McCormick, who was skeptical of the defense’s arguments during the August hearing, said in Monday’s ruling that those arguments were fatally flawed.
“The large and talented group of defense companies got creative with the ratification argument, but their unprecedented principles run counter to many strands of established law,” McCormick wrote in a 103-page opinion.
The judge said, among other things, that a shareholder vote cannot stand alone and ratify a disputed controlling-control transaction.
“Even though a shareholder vote could have a ratifying effect, it could not do so here because of several material misstatements in the proxy statement,” he said.

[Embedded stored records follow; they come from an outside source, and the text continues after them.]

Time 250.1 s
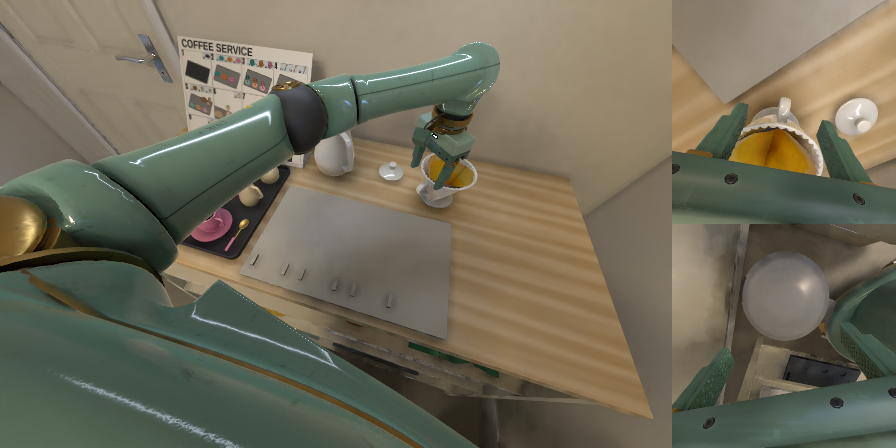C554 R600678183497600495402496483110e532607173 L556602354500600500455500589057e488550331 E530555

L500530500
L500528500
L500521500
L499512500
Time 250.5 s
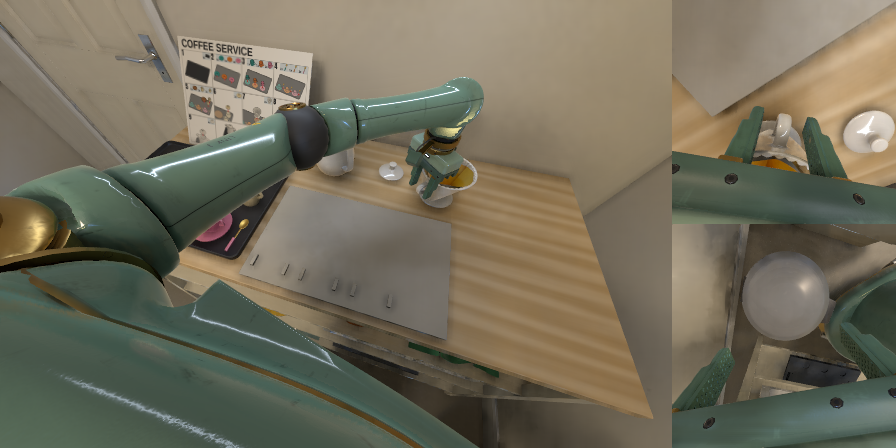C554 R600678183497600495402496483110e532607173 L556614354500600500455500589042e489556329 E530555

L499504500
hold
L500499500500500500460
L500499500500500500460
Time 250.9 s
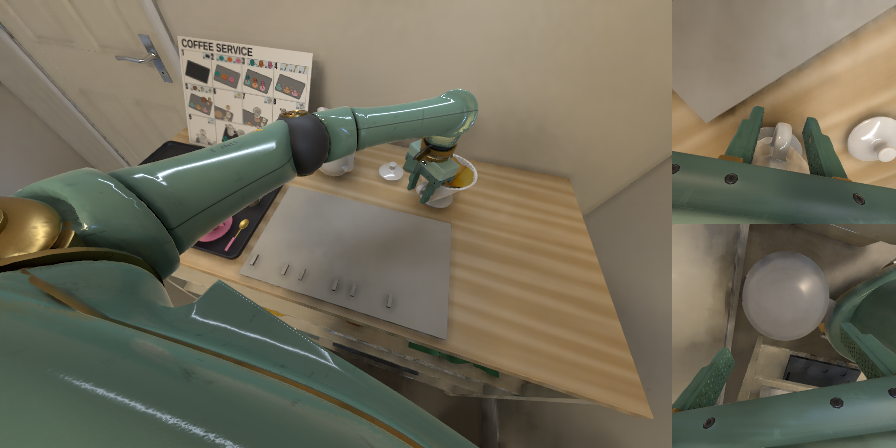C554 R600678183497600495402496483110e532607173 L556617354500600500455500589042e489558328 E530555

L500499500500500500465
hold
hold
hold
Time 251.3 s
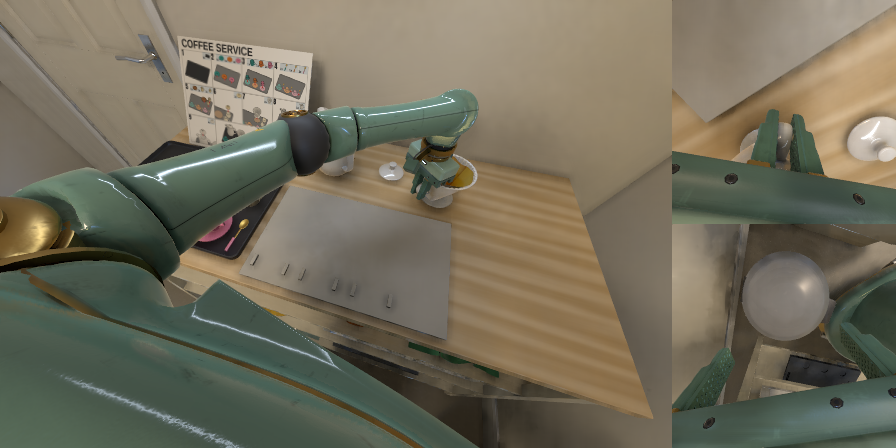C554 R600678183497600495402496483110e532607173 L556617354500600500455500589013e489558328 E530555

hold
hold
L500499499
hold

Musk expressed disagreement with the decision in a post on his owned social media platform X.
“Shareholders should control a company’s votes, not judges,” he wrote.
McCormick, meanwhile, found that a $US5.6 billion ($A8.7 billion) fee request by shareholder lawyers, which at one point rose to $US7 billion ($A11 billion) based on Tesla’s trading price , gone too far.
“As a matter of excessive compensation, this was a bold question,” McCormick wrote.
Tesla shareholder lawyers argue that their work resulted in a “huge” benefit to Tesla returning shares that otherwise would have gone to Musk and diluting the stock held by other Tesla investors.
Using the difference between the stock price at the time of McCormick’s January decision and the strike price of about 304 million stock options granted to Musk, they value that gain at $US51.4 billion ($A79.7 billion).